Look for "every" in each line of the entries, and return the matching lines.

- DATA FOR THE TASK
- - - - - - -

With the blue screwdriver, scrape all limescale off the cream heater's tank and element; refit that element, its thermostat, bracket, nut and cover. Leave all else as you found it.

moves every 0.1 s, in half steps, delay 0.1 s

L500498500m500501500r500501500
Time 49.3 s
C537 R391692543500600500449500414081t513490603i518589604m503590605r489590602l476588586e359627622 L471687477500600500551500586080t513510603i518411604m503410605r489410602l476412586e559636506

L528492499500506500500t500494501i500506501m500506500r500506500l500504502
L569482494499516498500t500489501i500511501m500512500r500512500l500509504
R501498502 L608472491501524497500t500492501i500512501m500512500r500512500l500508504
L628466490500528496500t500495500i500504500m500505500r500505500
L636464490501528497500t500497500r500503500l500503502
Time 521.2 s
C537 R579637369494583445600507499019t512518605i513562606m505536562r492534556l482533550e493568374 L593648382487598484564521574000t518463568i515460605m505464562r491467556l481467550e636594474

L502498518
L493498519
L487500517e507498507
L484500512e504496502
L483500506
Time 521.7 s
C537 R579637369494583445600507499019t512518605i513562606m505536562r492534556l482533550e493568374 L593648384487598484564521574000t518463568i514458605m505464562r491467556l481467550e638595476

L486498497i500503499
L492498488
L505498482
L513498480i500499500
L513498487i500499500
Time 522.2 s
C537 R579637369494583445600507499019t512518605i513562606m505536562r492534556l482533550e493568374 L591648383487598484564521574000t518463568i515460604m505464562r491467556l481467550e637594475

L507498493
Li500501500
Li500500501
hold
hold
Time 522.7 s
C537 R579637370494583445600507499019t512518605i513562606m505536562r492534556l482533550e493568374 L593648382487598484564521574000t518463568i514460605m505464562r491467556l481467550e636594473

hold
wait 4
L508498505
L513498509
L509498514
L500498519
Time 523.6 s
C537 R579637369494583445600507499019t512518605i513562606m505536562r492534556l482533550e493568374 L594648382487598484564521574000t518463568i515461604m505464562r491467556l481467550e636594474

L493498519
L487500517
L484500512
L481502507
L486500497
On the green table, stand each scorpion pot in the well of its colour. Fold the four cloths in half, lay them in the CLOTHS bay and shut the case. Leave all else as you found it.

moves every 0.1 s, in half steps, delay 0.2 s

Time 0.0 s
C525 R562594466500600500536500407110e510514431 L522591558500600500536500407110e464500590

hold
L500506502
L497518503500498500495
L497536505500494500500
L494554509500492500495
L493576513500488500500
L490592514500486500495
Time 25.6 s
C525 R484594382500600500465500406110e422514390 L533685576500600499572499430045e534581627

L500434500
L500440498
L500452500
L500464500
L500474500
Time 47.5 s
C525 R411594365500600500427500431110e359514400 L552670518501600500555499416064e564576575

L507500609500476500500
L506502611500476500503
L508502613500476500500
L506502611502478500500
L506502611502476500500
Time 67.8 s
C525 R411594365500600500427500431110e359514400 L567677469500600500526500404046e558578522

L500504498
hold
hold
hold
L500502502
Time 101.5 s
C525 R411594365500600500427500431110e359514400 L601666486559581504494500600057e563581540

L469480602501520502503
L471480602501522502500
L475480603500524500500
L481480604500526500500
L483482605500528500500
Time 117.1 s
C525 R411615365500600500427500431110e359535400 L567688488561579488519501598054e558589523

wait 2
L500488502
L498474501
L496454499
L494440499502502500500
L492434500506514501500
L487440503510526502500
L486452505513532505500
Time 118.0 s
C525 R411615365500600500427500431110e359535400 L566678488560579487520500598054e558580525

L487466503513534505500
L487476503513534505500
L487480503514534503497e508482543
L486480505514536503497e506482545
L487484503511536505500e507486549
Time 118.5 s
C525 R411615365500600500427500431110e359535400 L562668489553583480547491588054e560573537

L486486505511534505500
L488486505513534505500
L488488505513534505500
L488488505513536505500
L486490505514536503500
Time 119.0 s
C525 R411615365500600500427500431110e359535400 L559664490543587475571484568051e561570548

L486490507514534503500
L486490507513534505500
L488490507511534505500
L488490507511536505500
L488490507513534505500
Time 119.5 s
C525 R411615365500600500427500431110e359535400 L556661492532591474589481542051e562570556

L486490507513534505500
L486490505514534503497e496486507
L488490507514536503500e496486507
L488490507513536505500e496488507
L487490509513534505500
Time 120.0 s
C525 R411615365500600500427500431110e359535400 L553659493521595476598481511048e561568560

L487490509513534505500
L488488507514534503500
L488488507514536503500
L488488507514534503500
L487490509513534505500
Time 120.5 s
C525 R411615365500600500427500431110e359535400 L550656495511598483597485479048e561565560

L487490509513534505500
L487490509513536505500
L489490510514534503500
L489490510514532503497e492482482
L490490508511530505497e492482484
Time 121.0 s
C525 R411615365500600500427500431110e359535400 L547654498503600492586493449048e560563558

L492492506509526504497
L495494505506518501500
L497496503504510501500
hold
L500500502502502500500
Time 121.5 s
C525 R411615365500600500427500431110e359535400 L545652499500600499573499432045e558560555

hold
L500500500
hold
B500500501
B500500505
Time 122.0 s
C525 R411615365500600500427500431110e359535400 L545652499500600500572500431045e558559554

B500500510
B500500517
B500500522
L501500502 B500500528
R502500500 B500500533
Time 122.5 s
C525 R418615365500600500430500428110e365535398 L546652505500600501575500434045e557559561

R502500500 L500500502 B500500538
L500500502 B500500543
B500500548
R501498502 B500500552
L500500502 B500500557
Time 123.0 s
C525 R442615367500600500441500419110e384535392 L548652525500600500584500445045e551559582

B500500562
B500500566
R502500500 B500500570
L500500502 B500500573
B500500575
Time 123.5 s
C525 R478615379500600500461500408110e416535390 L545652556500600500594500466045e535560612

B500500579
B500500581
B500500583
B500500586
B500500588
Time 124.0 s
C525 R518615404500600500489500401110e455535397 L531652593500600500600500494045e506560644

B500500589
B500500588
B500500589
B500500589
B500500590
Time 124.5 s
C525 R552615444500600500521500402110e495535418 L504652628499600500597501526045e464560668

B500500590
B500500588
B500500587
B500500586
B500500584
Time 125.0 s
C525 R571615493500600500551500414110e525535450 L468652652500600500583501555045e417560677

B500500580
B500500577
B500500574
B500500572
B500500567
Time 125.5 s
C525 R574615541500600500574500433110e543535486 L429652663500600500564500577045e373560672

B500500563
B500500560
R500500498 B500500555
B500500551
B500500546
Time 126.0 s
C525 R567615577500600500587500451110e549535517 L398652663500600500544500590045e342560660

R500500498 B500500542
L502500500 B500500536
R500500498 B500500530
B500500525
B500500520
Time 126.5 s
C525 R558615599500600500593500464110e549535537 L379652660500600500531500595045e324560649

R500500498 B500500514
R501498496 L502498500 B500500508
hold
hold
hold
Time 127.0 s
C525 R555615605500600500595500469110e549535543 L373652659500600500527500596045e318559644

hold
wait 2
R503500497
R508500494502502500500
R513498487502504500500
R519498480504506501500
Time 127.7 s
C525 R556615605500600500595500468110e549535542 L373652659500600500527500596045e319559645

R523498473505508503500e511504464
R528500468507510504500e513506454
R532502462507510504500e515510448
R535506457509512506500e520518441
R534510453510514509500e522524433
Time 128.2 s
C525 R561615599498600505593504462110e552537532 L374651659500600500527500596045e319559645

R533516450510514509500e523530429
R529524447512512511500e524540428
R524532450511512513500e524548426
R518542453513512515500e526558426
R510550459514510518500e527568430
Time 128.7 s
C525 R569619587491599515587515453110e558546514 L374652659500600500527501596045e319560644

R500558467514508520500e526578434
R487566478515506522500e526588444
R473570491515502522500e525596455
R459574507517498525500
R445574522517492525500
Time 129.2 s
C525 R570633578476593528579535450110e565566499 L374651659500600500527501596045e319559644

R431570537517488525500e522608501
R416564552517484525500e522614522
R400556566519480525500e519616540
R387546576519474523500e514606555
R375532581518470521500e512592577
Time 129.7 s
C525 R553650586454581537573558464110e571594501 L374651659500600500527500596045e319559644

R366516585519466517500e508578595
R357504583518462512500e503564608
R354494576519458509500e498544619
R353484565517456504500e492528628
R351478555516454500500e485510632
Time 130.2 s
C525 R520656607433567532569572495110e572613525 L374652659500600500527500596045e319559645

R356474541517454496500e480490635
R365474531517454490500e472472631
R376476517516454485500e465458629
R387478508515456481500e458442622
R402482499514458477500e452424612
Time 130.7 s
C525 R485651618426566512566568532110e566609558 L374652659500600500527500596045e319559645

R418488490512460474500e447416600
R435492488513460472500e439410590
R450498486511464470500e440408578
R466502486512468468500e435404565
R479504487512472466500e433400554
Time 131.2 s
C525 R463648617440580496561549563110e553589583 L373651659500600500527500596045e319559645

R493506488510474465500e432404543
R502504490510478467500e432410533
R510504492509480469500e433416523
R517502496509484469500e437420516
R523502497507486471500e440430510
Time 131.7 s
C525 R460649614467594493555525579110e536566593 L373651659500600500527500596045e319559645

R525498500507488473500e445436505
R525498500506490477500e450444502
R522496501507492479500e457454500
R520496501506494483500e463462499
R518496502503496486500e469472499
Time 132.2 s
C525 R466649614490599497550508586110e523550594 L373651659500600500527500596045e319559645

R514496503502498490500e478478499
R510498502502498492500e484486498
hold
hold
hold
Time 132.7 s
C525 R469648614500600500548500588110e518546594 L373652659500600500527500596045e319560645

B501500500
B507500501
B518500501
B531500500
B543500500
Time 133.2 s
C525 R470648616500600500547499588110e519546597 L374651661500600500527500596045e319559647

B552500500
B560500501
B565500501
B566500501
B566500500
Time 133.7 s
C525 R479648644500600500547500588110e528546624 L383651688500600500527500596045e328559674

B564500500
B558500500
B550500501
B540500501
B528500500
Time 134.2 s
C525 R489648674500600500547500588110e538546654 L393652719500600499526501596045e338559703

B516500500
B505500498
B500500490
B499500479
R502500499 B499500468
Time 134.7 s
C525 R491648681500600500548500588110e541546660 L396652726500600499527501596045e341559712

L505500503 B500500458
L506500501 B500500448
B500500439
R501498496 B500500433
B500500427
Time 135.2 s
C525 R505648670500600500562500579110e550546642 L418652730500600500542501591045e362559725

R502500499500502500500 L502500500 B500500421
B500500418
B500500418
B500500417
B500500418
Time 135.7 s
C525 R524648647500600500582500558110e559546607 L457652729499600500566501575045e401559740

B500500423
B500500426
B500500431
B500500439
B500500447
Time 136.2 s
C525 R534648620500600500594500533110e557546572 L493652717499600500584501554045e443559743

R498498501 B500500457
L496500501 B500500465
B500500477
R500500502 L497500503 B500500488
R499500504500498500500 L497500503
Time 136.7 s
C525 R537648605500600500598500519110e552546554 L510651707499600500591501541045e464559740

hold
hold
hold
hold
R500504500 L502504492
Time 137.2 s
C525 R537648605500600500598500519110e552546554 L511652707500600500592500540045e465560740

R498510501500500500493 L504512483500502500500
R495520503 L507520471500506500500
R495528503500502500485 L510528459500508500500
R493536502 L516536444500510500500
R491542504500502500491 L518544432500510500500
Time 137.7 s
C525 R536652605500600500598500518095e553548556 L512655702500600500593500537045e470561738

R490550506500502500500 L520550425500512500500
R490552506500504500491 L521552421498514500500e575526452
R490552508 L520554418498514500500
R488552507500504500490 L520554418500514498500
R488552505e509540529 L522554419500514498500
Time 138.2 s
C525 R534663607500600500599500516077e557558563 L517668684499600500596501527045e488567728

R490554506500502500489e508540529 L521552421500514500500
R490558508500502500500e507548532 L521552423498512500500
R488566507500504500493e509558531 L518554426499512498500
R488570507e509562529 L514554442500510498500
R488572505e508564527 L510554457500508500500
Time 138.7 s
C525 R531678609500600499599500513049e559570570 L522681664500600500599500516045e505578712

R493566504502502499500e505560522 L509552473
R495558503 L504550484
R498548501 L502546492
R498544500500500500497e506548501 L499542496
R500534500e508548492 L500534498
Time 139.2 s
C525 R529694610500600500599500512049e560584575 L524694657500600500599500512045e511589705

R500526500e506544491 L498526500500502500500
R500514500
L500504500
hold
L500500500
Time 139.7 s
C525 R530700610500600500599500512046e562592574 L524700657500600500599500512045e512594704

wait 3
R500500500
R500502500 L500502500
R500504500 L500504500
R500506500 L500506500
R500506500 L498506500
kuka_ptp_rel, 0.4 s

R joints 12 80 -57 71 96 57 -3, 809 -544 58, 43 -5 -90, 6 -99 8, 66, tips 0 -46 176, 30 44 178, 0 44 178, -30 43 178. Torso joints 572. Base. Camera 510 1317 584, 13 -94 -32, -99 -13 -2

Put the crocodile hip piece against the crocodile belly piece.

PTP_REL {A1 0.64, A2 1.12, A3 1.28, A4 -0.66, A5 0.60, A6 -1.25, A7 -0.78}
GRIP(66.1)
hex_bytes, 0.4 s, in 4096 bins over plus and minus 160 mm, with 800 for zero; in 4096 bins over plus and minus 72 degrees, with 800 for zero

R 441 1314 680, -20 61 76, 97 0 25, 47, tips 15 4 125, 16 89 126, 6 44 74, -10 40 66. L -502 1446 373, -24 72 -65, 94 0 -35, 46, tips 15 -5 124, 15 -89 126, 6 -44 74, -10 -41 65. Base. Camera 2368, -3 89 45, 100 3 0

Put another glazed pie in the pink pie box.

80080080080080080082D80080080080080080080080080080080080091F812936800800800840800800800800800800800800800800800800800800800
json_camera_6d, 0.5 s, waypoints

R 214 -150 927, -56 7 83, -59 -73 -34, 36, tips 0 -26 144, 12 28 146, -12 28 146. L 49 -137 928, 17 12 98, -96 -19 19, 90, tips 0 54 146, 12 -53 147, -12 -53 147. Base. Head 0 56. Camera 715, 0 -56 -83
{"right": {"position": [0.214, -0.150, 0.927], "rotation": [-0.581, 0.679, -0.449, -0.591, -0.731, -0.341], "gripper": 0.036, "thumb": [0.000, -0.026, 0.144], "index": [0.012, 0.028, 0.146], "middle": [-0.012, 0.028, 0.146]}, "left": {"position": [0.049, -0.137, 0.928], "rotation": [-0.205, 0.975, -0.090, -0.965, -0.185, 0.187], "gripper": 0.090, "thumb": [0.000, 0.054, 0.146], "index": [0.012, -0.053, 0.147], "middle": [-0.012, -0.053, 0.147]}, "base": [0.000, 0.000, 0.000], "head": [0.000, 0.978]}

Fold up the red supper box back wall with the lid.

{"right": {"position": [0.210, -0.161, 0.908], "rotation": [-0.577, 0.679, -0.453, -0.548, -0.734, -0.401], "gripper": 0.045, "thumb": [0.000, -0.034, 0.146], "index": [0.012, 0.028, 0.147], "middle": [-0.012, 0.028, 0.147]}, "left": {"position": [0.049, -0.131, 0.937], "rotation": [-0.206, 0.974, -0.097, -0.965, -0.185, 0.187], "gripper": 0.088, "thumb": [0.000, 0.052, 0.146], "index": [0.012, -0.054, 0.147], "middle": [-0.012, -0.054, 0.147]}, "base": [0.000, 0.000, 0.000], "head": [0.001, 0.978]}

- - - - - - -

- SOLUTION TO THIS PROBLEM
moves every 0.1 s, in half steps, delay 0.1 s
moves every 0.1 s, in half steps, delay 0.2 s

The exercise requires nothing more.